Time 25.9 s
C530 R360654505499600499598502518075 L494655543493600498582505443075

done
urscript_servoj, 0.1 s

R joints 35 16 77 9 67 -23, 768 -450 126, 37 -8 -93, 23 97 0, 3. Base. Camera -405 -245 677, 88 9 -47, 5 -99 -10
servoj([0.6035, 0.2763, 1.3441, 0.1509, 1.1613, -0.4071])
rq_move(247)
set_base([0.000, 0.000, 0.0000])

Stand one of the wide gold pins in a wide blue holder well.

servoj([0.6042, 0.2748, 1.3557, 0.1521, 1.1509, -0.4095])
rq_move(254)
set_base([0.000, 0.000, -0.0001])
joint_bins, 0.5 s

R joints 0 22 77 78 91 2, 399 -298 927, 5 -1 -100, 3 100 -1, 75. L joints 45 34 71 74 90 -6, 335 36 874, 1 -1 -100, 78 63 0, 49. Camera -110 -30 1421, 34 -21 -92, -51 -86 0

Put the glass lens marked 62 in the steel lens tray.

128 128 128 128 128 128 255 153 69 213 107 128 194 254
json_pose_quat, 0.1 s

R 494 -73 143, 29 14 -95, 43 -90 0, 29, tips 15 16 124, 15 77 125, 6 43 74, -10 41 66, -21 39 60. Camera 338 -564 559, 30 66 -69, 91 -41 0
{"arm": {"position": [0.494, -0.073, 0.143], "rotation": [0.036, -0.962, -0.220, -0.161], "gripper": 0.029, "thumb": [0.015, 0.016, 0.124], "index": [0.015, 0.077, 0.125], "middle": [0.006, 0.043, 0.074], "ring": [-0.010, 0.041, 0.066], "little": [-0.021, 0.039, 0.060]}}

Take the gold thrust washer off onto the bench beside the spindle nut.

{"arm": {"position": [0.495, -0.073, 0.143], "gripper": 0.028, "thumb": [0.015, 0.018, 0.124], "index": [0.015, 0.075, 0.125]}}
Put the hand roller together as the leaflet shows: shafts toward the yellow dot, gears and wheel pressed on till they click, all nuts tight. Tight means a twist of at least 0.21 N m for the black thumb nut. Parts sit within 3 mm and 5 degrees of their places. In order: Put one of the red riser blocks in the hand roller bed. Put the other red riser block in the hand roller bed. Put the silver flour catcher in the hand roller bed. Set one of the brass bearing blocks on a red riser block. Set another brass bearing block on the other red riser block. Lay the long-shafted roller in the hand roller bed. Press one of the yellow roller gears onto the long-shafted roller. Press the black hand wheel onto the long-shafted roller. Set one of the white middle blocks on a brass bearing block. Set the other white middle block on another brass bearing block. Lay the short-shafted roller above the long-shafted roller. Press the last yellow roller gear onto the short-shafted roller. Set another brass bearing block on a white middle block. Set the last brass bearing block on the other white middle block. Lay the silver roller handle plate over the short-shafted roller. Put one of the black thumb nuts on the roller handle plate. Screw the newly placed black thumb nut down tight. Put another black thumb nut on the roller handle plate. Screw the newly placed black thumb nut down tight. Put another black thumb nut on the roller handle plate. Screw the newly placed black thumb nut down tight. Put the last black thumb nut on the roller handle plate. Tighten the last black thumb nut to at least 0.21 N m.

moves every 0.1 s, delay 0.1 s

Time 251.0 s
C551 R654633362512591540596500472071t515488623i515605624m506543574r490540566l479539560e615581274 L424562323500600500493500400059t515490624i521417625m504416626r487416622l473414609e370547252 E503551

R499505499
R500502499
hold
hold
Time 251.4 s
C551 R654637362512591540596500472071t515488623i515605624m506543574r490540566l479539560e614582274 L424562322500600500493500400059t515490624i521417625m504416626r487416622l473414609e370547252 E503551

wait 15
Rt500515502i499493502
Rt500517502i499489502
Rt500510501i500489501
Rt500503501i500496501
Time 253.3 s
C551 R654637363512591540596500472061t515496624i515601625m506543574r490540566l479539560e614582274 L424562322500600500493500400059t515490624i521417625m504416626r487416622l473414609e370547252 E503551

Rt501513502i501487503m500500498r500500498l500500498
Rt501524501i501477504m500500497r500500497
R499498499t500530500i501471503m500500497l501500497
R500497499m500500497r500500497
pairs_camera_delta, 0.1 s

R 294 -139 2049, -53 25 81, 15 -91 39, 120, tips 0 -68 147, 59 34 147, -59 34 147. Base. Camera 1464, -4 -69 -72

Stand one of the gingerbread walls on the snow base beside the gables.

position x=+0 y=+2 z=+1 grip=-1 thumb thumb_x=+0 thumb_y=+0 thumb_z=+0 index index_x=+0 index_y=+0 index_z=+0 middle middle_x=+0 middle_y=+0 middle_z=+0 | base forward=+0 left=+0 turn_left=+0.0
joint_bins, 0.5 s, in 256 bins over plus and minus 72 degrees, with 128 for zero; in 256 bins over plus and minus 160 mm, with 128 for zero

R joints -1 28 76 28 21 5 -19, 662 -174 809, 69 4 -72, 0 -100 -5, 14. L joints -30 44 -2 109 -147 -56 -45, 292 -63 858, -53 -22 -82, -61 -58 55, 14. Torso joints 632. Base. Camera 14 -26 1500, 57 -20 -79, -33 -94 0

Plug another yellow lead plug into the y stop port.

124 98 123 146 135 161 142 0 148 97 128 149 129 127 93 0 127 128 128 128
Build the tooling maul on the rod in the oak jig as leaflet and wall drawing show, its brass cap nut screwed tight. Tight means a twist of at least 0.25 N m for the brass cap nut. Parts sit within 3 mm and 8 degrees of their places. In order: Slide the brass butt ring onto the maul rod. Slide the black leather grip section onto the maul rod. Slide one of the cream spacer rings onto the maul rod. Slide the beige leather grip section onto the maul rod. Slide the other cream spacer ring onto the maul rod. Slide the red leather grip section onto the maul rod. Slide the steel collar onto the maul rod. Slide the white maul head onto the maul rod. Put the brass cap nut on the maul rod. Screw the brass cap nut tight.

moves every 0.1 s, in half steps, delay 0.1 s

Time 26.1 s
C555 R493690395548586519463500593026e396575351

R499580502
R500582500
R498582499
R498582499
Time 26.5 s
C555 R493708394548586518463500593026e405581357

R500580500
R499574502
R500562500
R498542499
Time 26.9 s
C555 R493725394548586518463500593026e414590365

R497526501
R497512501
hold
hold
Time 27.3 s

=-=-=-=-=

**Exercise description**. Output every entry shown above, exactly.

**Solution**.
Time 25.9 s
C530 R360654505499600499598502518075 L494655543493600498582505443075

done
urscript_servoj, 0.1 s

R joints 35 16 77 9 67 -23, 768 -450 126, 37 -8 -93, 23 97 0, 3. Base. Camera -405 -245 677, 88 9 -47, 5 -99 -10
servoj([0.6035, 0.2763, 1.3441, 0.1509, 1.1613, -0.4071])
rq_move(247)
set_base([0.000, 0.000, 0.0000])

Stand one of the wide gold pins in a wide blue holder well.

servoj([0.6042, 0.2748, 1.3557, 0.1521, 1.1509, -0.4095])
rq_move(254)
set_base([0.000, 0.000, -0.0001])
joint_bins, 0.5 s

R joints 0 22 77 78 91 2, 399 -298 927, 5 -1 -100, 3 100 -1, 75. L joints 45 34 71 74 90 -6, 335 36 874, 1 -1 -100, 78 63 0, 49. Camera -110 -30 1421, 34 -21 -92, -51 -86 0

Put the glass lens marked 62 in the steel lens tray.

128 128 128 128 128 128 255 153 69 213 107 128 194 254
json_pose_quat, 0.1 s

R 494 -73 143, 29 14 -95, 43 -90 0, 29, tips 15 16 124, 15 77 125, 6 43 74, -10 41 66, -21 39 60. Camera 338 -564 559, 30 66 -69, 91 -41 0
{"arm": {"position": [0.494, -0.073, 0.143], "rotation": [0.036, -0.962, -0.220, -0.161], "gripper": 0.029, "thumb": [0.015, 0.016, 0.124], "index": [0.015, 0.077, 0.125], "middle": [0.006, 0.043, 0.074], "ring": [-0.010, 0.041, 0.066], "little": [-0.021, 0.039, 0.060]}}

Take the gold thrust washer off onto the bench beside the spindle nut.

{"arm": {"position": [0.495, -0.073, 0.143], "gripper": 0.028, "thumb": [0.015, 0.018, 0.124], "index": [0.015, 0.075, 0.125]}}
Put the hand roller together as the leaflet shows: shafts toward the yellow dot, gears and wheel pressed on till they click, all nuts tight. Tight means a twist of at least 0.21 N m for the black thumb nut. Parts sit within 3 mm and 5 degrees of their places. In order: Put one of the red riser blocks in the hand roller bed. Put the other red riser block in the hand roller bed. Put the silver flour catcher in the hand roller bed. Set one of the brass bearing blocks on a red riser block. Set another brass bearing block on the other red riser block. Lay the long-shafted roller in the hand roller bed. Press one of the yellow roller gears onto the long-shafted roller. Press the black hand wheel onto the long-shafted roller. Set one of the white middle blocks on a brass bearing block. Set the other white middle block on another brass bearing block. Lay the short-shafted roller above the long-shafted roller. Press the last yellow roller gear onto the short-shafted roller. Set another brass bearing block on a white middle block. Set the last brass bearing block on the other white middle block. Lay the silver roller handle plate over the short-shafted roller. Put one of the black thumb nuts on the roller handle plate. Screw the newly placed black thumb nut down tight. Put another black thumb nut on the roller handle plate. Screw the newly placed black thumb nut down tight. Put another black thumb nut on the roller handle plate. Screw the newly placed black thumb nut down tight. Put the last black thumb nut on the roller handle plate. Tighten the last black thumb nut to at least 0.21 N m.

moves every 0.1 s, delay 0.1 s

Time 251.0 s
C551 R654633362512591540596500472071t515488623i515605624m506543574r490540566l479539560e615581274 L424562323500600500493500400059t515490624i521417625m504416626r487416622l473414609e370547252 E503551

R499505499
R500502499
hold
hold
Time 251.4 s
C551 R654637362512591540596500472071t515488623i515605624m506543574r490540566l479539560e614582274 L424562322500600500493500400059t515490624i521417625m504416626r487416622l473414609e370547252 E503551

wait 15
Rt500515502i499493502
Rt500517502i499489502
Rt500510501i500489501
Rt500503501i500496501
Time 253.3 s
C551 R654637363512591540596500472061t515496624i515601625m506543574r490540566l479539560e614582274 L424562322500600500493500400059t515490624i521417625m504416626r487416622l473414609e370547252 E503551

Rt501513502i501487503m500500498r500500498l500500498
Rt501524501i501477504m500500497r500500497
R499498499t500530500i501471503m500500497l501500497
R500497499m500500497r500500497
pairs_camera_delta, 0.1 s

R 294 -139 2049, -53 25 81, 15 -91 39, 120, tips 0 -68 147, 59 34 147, -59 34 147. Base. Camera 1464, -4 -69 -72

Stand one of the gingerbread walls on the snow base beside the gables.

position x=+0 y=+2 z=+1 grip=-1 thumb thumb_x=+0 thumb_y=+0 thumb_z=+0 index index_x=+0 index_y=+0 index_z=+0 middle middle_x=+0 middle_y=+0 middle_z=+0 | base forward=+0 left=+0 turn_left=+0.0
joint_bins, 0.5 s, in 256 bins over plus and minus 72 degrees, with 128 for zero; in 256 bins over plus and minus 160 mm, with 128 for zero

R joints -1 28 76 28 21 5 -19, 662 -174 809, 69 4 -72, 0 -100 -5, 14. L joints -30 44 -2 109 -147 -56 -45, 292 -63 858, -53 -22 -82, -61 -58 55, 14. Torso joints 632. Base. Camera 14 -26 1500, 57 -20 -79, -33 -94 0

Plug another yellow lead plug into the y stop port.

124 98 123 146 135 161 142 0 148 97 128 149 129 127 93 0 127 128 128 128
Build the tooling maul on the rod in the oak jig as leaflet and wall drawing show, its brass cap nut screwed tight. Tight means a twist of at least 0.25 N m for the brass cap nut. Parts sit within 3 mm and 8 degrees of their places. In order: Slide the brass butt ring onto the maul rod. Slide the black leather grip section onto the maul rod. Slide one of the cream spacer rings onto the maul rod. Slide the beige leather grip section onto the maul rod. Slide the other cream spacer ring onto the maul rod. Slide the red leather grip section onto the maul rod. Slide the steel collar onto the maul rod. Slide the white maul head onto the maul rod. Put the brass cap nut on the maul rod. Screw the brass cap nut tight.

moves every 0.1 s, in half steps, delay 0.1 s

Time 26.1 s
C555 R493690395548586519463500593026e396575351

R499580502
R500582500
R498582499
R498582499
Time 26.5 s
C555 R493708394548586518463500593026e405581357

R500580500
R499574502
R500562500
R498542499
Time 26.9 s
C555 R493725394548586518463500593026e414590365

R497526501
R497512501
hold
hold
Time 27.3 s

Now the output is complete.